Heute abend boxt Dariusz Michalczewski gegen den US-Amerikaner Barber um den Titel eines Box-Weltmeisters im Halbschwergewicht  ■ Aus Hamburg Jantje Hannover

Zwischen angezogenen Schultern versteckt sich ein kantiger Schädel. In Kopfhöhe geballte Fäuste sichern die Vorderseite. Nur gelegentlich schnellt eine Faust aus dem Stiernackenpaket, als entlade eine innere Feder ihre Energie in einem gezielten Schlag. Kraft wird zu Geschwindigkeit, nasses T-Shirt klatscht gegen nassen Brustkorb, ein Ton wie ein Peitschenschlag, und einen Sekundenbruchteil später ist das Gesicht wieder hinter den Fäusten verschwunden. Dariusz Michalczewski trainiert am Spiegel Schattenboxen. Der 26jährige gebürtige Pole ist inzwischen deutscher Staatsbürger und wird „Tiger“ genannt. „Der muß Weltmeister werden“, sagt sein Manager Peter Hanraths. „Schließlich hat er die letzten 21 Kämpfe gewonnen, mit k.o.“

Zusammen mit dem Unternehmerkollegen Klaus-Peter Kohl betreibt Hanraths seit November letzten Jahres eine neue Halle im Hamburger Stadtteil Wandsbek: eine einfache Zuschauertribüne auf Holzbohlen, verschraubte rote Plastiksitze für knapp 200 Zuschauerinnen und Zuschauer, davor ein erhöht gelegener Ring in blau-weiß-rot, links daneben hängen Sandsäcke, der Punchingball und die Kletterwand. Der Balkon des Ringrichters an der linken Wand wird von zwei goldenen Kränzen eingerahmt, die Kranzbänder leuchten in Schwarz-Rot- Gold.
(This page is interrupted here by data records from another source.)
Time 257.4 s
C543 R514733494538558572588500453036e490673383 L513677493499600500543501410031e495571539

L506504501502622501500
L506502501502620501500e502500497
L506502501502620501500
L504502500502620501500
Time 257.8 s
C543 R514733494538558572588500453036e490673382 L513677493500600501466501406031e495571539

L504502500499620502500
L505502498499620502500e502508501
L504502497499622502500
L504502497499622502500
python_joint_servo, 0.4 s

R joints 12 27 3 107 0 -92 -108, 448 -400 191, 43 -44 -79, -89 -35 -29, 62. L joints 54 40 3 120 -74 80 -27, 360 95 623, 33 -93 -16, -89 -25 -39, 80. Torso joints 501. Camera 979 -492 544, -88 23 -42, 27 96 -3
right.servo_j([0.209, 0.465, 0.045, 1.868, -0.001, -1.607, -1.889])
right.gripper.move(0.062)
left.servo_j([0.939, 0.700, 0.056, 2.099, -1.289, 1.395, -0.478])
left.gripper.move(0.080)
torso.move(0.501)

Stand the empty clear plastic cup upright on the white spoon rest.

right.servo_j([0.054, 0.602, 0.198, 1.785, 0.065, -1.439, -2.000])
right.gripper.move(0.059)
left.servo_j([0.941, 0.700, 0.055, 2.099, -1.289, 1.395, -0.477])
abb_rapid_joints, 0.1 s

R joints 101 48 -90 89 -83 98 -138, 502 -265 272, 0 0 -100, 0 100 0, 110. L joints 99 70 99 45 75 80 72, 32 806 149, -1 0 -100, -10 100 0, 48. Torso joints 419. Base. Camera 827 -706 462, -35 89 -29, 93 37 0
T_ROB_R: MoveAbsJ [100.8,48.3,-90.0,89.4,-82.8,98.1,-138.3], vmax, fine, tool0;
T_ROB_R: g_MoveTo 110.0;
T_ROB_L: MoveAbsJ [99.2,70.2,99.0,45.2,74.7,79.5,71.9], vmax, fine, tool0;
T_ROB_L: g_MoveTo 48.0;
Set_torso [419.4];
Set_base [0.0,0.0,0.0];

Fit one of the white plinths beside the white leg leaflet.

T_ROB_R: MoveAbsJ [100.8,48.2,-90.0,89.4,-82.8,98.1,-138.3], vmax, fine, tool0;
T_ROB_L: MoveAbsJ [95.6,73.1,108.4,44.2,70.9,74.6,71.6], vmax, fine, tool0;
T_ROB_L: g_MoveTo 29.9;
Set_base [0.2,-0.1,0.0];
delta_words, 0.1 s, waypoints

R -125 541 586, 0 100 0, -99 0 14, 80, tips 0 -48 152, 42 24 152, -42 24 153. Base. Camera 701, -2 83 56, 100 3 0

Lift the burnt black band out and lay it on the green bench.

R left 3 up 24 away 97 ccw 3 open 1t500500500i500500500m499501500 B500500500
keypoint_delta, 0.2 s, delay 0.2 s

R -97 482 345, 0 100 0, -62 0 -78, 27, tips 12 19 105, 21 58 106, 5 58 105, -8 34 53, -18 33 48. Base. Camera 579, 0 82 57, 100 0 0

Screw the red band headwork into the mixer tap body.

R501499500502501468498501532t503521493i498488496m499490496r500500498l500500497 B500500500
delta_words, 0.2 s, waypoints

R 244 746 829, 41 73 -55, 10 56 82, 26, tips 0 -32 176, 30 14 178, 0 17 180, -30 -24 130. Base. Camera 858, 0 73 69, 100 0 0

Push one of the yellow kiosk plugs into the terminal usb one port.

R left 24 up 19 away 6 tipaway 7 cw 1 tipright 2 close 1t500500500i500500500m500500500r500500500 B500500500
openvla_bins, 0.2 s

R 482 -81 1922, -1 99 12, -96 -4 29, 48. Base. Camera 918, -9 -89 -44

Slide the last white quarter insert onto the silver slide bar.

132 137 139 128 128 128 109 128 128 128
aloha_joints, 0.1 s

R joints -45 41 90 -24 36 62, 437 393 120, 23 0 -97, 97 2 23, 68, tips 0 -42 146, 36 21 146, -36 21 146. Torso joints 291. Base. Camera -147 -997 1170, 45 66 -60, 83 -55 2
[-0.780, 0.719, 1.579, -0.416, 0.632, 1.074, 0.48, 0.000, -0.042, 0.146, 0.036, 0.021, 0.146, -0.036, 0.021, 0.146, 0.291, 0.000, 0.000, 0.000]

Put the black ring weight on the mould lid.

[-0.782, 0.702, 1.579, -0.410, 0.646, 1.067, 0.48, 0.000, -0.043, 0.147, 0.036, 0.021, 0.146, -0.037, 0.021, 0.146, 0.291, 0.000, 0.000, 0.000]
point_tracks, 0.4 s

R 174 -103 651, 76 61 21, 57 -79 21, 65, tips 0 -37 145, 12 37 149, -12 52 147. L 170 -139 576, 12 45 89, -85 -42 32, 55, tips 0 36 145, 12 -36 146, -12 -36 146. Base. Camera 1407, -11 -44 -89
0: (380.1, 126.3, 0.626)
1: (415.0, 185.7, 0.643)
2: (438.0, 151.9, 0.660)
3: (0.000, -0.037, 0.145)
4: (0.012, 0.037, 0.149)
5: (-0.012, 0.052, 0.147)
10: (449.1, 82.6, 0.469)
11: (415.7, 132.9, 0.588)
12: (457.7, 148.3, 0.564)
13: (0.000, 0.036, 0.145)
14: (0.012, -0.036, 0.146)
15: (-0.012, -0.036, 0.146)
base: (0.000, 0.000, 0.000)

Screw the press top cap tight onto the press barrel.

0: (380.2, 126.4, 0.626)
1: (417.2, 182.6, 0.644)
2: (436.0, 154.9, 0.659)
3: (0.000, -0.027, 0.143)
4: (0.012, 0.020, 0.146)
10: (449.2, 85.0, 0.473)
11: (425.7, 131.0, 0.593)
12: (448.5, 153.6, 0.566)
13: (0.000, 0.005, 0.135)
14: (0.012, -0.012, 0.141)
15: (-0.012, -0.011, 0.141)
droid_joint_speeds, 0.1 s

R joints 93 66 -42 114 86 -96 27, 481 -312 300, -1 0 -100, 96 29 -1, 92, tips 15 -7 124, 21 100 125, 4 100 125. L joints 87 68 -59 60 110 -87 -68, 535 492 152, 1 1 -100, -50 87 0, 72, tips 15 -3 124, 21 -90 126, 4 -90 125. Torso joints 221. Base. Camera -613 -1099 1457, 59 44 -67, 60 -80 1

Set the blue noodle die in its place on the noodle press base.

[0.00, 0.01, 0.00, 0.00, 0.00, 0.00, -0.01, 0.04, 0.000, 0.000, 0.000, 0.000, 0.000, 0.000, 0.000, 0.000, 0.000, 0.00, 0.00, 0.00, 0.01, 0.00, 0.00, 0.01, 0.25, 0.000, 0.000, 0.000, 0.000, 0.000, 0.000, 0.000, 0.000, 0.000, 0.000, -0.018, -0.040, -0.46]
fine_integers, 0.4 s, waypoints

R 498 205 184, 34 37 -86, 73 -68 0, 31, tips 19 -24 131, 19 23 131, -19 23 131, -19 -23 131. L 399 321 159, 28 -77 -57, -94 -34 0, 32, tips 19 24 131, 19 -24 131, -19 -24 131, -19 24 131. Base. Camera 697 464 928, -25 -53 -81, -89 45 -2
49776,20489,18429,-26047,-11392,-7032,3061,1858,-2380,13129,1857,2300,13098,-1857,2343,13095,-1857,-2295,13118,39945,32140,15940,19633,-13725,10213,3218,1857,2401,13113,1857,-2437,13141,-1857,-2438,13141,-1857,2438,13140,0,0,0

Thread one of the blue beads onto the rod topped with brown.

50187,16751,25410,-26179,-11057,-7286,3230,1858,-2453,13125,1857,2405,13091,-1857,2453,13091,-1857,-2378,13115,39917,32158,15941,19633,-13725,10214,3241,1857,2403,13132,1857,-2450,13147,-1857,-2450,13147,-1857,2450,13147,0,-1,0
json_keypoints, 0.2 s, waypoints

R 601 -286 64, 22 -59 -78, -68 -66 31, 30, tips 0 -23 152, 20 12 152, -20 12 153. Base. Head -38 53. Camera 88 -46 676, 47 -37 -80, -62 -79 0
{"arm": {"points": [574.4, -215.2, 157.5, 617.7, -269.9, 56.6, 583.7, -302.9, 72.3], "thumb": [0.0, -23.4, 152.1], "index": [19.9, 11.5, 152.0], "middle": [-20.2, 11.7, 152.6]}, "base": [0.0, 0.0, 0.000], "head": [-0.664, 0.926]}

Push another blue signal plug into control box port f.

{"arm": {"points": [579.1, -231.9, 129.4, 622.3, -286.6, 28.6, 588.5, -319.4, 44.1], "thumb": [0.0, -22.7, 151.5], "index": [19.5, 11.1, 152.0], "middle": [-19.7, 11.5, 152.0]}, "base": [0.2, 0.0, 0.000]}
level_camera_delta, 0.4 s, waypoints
Daneben das Firmenemblem der Universum-Boxpromotion: eine Erdkugel, die plattgedrückt wie ein Rugbyball zwischen zwei blutroten Boxhandschuhen klemmt, als habe ihr ein gigantischer Boxer ordentlich eins auf die Rübe gegeben.

Der Tiger läßt jetzt das Springseil surren. Mit anmutigem Dribbelschritt hebt er die wadenhohen Schnürstiefel aus Stoff so dezent vom Boden ab, daß der Zuschauer den Moment verpaßt, da das ohnehin unsichtbare Seil die Füße passiert. Eine Matte dämpft den Schwung des Springers. „You have to stop him sometimes“, lobt Profi- Coach Chuck Talhami aus Miami den Ehrgeiz seines Schülers. Der Mann, der einst Muhammad Ali sekundierte, bereitete Dariusz Michalczewski auf die Weltmeisterschaft vor. Heute abend kämpft der Tiger gegen den WBO- Champion Leeonzer Barber um den Titel im Halbschwergewicht, jener Klasse, in der auch Henry Maske Weltmeister ist, allerdings bei der IBF, einem von vier konkurrierenden Verbänden. Barber sei jedoch der stärkste der vier Titelträger, sagt Klaus-Peter Kohl, ein kleiner Seitenhieb auf Henry Maske.

Inzwischen haben die Profiboxkollegen vor dem Spiegel Stellung bezogen. Vier leichtgewichtige Jungs aus den verschiedensten Ländern der ehemaligen Sowjetunion lassen jetzt ihrerseits bloße Fäuste aus geduckter Boxerstellung gegen imaginäre Gegner prallen. Mitten aus dem Hamburger Rotlichtmilieu – der frühere Trainingskeller lag an der Reeperbahn und nannte sich „Ritze“ – hat sich das Profisportunternehmen in die Vorstadtidylle zwischen die Wandsbeker Einfamilienhäuser verdrückt. Die neue Halle liegt in einem Gewerbehof – weißgetünchte Flachbauten mit Ziegeldach und blaulackierten Fensterrahmen aus Metall. Hier kann man schon vor der Haustür vom Fußboden essen. Und wo man sich früher durch zwei gespreizte Damenschenkel den Weg in die Sporthalle bahnen mußte, zieren heute zwei überdimensionale Boxhandschuhe die blaugestrichene Eingangstür.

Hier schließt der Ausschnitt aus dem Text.